HSBC is capping bonuses for thousands of operational staff globally to streamline remuneration, even as ex-CEO Stuart Gulliver is getting a cool $8.5m payout, a 7.2% pay raise, according to the FT. The bonus-streaming seems to be about making managers' lives easier: an HSBC insider said it's intended to “simplify” processes and free up management time.
The UK-headquartered bank, Europe’s biggest by assets, plans to restrict bonuses paid next year to junior employees within its back office by limiting payments to the equivalent of two-and-a-half months’ salary. It will increase the base salary for some staff starting next month “to ensure an appropriate balance between fixed and variable pay.”

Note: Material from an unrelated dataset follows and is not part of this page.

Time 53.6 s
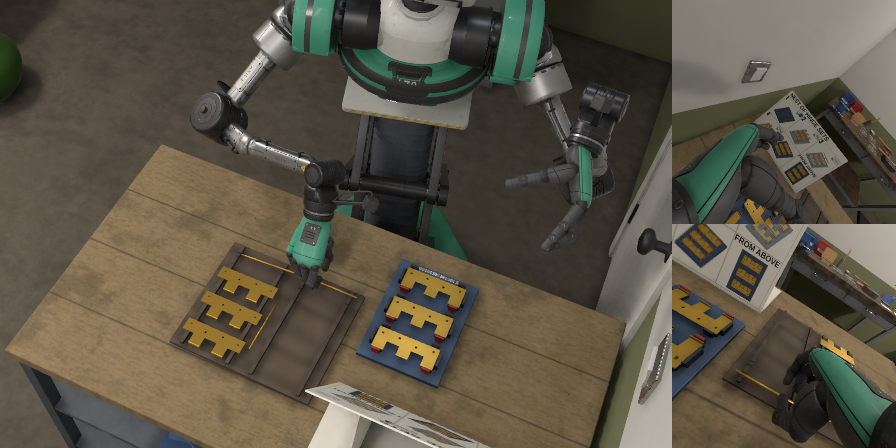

Even though HSBC tried to assure employees that “this is simply a ‘rebalancing exercise,’” it’s a bit strange, because most banks do not have such caps for junior staff.
The number of full-time employees at HSBC at the end of last year amounted to 228,687, a decrease of 6,488 staff year-on-year.
However, it wasn't all bad news. The memo to staff comes a day after HSBC reported an 11% increase in annual pre-tax profit to $21bn thanks to strong loan growth, particularly in Asia. HSBC boosted its variable pay pool for all staff by almost 9% to $3.3bn for 2017. Of this, investment bankers received $1.1bn, an increase from $954m the previous year.
Separately, there’s been a bevy of Barclays news causing a wide range of reactions, but some employees are not happy, as the bank is playing a risky game.
Despite recent talk of dividends and share buybacks, Barclays has been stingy with shareholders for some time because huge costs potentially lurk from regulatory penalties for which it has no cushion. The bank has been battling fraud charges related to its 2008 capital raising and crisis-era mortgage-bond sales. Rivals such as Deutsche Bank made very large provisions before they settled their fines, but Barclays is heading to court with nothing put aside, according to the Wall Street Journal. That’s risky business, indeed.
People at Barclays earning over £1m ($1.4m) have 100% of their bonuses deferred, so they could lose a lot if these fines come through and Barclays' share price collapses.